Alan Taylor’s revolution

From its very beginning in the United States, the Progressive movement has disparaged the Declaration of Independence, the Constitution and the American Revolution. Take Alan Taylor, for example, who represents the state of the art. Taylor is the Thomas Jefferson Memorial Foundation Professor of History at the University of Virginia. Despite the chair he holds, Taylor is not much of a fan of the American Revolution. The New York Times heading over Gordon Wood’s review of Taylor’s new history puts it this way: “How the American Revolution worked against blacks, Indians, and women.” Well, okay, but other than that how was it?

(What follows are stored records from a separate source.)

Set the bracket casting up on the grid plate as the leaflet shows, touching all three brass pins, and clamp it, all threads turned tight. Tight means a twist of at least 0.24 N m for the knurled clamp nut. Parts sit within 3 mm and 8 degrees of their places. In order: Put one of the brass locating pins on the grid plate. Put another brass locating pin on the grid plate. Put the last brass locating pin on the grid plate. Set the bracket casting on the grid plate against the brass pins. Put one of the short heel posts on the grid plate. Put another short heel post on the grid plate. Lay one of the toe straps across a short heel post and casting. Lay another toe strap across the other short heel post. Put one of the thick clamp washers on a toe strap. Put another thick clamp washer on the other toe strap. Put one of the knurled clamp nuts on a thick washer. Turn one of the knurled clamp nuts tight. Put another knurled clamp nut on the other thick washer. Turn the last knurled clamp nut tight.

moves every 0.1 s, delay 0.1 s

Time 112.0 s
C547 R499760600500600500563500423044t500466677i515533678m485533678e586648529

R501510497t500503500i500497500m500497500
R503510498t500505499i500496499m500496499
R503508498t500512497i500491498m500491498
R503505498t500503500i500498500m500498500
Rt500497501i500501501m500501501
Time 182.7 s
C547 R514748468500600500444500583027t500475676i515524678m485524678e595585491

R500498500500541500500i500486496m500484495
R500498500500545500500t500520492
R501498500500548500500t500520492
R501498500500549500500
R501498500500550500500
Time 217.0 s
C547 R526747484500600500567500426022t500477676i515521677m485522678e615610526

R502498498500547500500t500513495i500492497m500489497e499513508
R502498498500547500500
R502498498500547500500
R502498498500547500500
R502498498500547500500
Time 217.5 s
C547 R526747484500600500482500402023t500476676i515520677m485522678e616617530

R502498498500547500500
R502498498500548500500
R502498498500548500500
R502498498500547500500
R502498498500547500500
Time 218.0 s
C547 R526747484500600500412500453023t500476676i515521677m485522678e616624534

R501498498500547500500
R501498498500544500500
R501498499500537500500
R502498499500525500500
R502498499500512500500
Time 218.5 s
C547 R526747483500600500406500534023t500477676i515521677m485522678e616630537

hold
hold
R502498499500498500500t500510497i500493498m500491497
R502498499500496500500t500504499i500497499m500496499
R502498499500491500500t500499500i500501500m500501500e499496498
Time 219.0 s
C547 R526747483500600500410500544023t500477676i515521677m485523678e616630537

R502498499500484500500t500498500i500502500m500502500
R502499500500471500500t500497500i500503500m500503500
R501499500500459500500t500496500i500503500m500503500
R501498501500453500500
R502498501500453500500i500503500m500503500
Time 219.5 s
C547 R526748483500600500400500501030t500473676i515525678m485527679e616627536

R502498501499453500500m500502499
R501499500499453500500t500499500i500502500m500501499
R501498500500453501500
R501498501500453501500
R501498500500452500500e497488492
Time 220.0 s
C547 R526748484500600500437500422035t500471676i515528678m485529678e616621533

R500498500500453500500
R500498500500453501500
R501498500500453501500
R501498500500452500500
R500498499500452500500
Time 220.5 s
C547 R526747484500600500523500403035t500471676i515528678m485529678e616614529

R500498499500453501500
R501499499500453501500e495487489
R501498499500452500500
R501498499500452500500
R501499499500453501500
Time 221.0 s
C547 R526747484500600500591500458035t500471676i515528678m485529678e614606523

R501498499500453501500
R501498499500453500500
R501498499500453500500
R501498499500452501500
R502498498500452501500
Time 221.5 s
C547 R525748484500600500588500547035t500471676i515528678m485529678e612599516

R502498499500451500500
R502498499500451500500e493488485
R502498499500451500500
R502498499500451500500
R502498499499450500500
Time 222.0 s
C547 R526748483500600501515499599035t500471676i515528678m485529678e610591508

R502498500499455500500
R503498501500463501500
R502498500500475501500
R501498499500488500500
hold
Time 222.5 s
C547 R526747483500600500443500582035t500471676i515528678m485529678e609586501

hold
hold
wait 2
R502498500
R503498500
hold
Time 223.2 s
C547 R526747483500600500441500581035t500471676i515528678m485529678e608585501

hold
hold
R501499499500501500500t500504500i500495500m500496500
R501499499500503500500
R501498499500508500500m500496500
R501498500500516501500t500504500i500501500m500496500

Professor Wood is himself an eminent historian of the founding era. His most recent book is the final volume of the Library of America’s three-volume edition of John Adams’s writings. Professor Wood quietly inserts a note on the occasionally ahistorical quality of Taylor’s critique:

Sometimes Taylor’s emphasis on irony and contradiction slips into anachronism. Because the colonial legislatures denied women, free blacks and propertyless white males the vote, he concludes that “colonial America was a poor place to look for democracy.” But where in the 18th century was there a better place to look for democracy? Despite restrictions on the suffrage, the colonies still possessed the most democratic governments in the world at that time.

See generally Tom West’s Vindicating the Founders: Race, Sex, Class and Justice in the Origins of America.

Professor Wood concludes his review on a somewhat unusual note reflecting his decency and patriotism:

A major legacy of the Revolution, [Taylor] concludes, was the emergence of a society dominated by ordinary middle-class white men, the very people he has most criticized as patriarchal, racist and genocidal. In Taylor’s mind their victory seems to have come at the expense of others. By focusing on common white men, he maintains, the Revolution worked against blacks, Indians and women. The question raised by Taylor’s book is this: Can a revolution conceived mainly as sordid, racist and divisive be the inspiration for a nation?

Taylor, I’m sure, would plead the Freddie Prinze defense: “It’s not my job.” On the contrary, Taylor’s revolution seeks to demoralize a nation.